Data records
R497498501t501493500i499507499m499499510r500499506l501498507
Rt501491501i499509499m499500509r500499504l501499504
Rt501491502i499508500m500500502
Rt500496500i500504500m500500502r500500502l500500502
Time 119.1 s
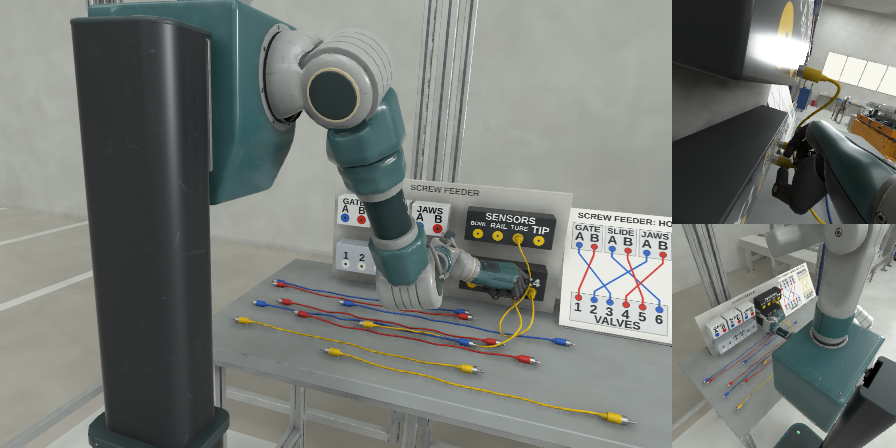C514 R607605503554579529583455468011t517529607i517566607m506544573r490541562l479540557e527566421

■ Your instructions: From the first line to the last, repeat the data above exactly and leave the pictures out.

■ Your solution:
R497498501t501493500i499507499m499499510r500499506l501498507
Rt501491501i499509499m499500509r500499504l501499504
Rt501491502i499508500m500500502
Rt500496500i500504500m500500502r500500502l500500502
Time 119.1 s
C514 R607605503554579529583455468011t517529607i517566607m506544573r490541562l479540557e527566421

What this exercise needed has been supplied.